Next, we investigated two point mutations in the PQ-type Ca2+ channel that speed channel inactivation: one associated with Familial Hemiplaegic Migraine, with a devastating type of progressive cerebellar atrophy, ataxia, and, often, a coma [FHM; T666M located in the pore loop of domain II (Hans et al., 1999; Choi et al., 2012; Li et al., 2019)]; and the other PQ channel mutation is associated with Episodic Ataxia 2 [EA2; A454T located in the distal region of the I-II loop (Cricchi et al., 2007; Serra et al., 2009)]. These mutations speed channel inactivation, and we hypothesized they would be prone to a stronger Gem-mediated inhibition. To test this, we used the human P/Q channel to introduce mutations associated with FHM or EA2 (Figure 4). As expected, these mutations sped inactivation ∼3 fold (Supplementary Figure S1), and, as hypothesized, these mutants were hypersensitive to RGK inhibition and were significantly more inhibited compared to WT channels (62% inhibition of WT versus 94% and 98% inhibition for FHM and EA2 respectively, p < 0.01 for both, Figures 4B, C; Supplementary Figure S4 shows similar results with untagged Gem).

Discussion

In this paper, we demonstrate several important findings. 1) Gem inhibition of P/Q-channels in expression systems is not necessarily complete, and can be titrated in Xenopus oocytes to achieve a lower level of inhibition that is more physiologically relevant. 2) Gem slows P/Q-channel recovery from inactivation, and has a differential effect on channels with differing inactivation kinetics. 3) The β2a subunit of VGCC, which slows inactivation, blunts RGK-mediated inhibition. 4) Timothy Syndrome channels are insensitive to Gem inhibition, suggesting they lack a key aspect of regulation that would have potentially curbed the excessive Ca2+ influx into cells. In addition, Gem is a likely exacerbating factor in several human disease mutations that alter calcium channel inactivation.

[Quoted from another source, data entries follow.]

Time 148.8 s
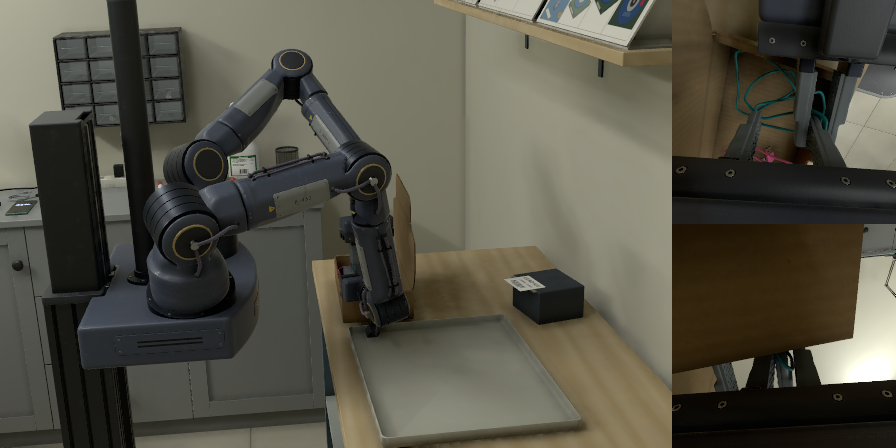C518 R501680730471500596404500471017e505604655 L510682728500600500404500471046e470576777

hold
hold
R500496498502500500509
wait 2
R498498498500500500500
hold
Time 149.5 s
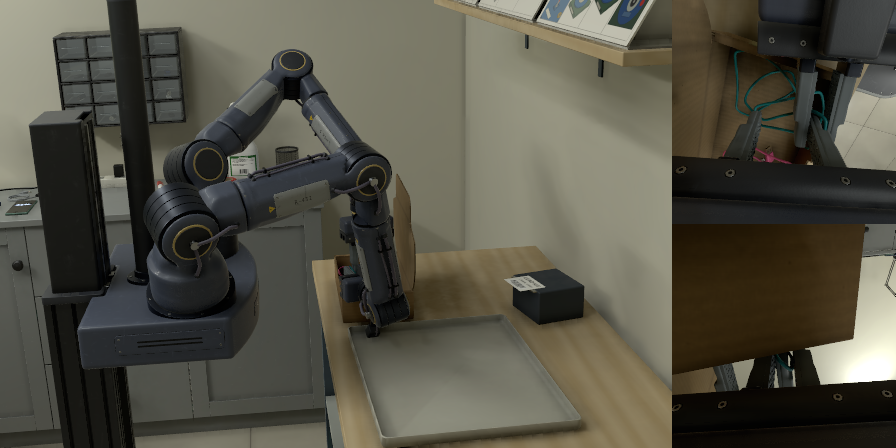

Most studies of RGK proteins are overexpression studies in HEK293 cells, or other systems, where VGCC currents are nearly completely abolished, complicating mechanistic studies (Béguin et al., 2001; Finlin et al., 2003; Chen et al., 2005; Seu and Pitt, 2006; Yada et al., 2007; Bannister et al., 2008; Flynn et al., 2008; Fan et al., 2010; Yang et al., 2010; 2012), and raising doubts as to whether RGK proteins naturally inhibit VGCC considering they have other critical functions related to cytoskeletal reorganization and dendritic arborization (Ghiretti and Paradis, 2011; 2014). However, numerous in vivo and in situ RNAi knockdown, knockout, and dominant negative studies reported levels of inhibition ranging from 30% to 50% in various tissues, primary cell cultures, and cell lines (Yada et al., 2007; Wang et al., 2010; 2011; Manning et al., 2013; Scamps et al., 2015) and multiple recent studies have implicated RGKs in critical physiological functions related to VGCC inhibition (Scamps et al., 2015; Yamakawa et al., 2014; reviewed in Buraei and Yang, 2015; Miranda et al., 2021; 2021).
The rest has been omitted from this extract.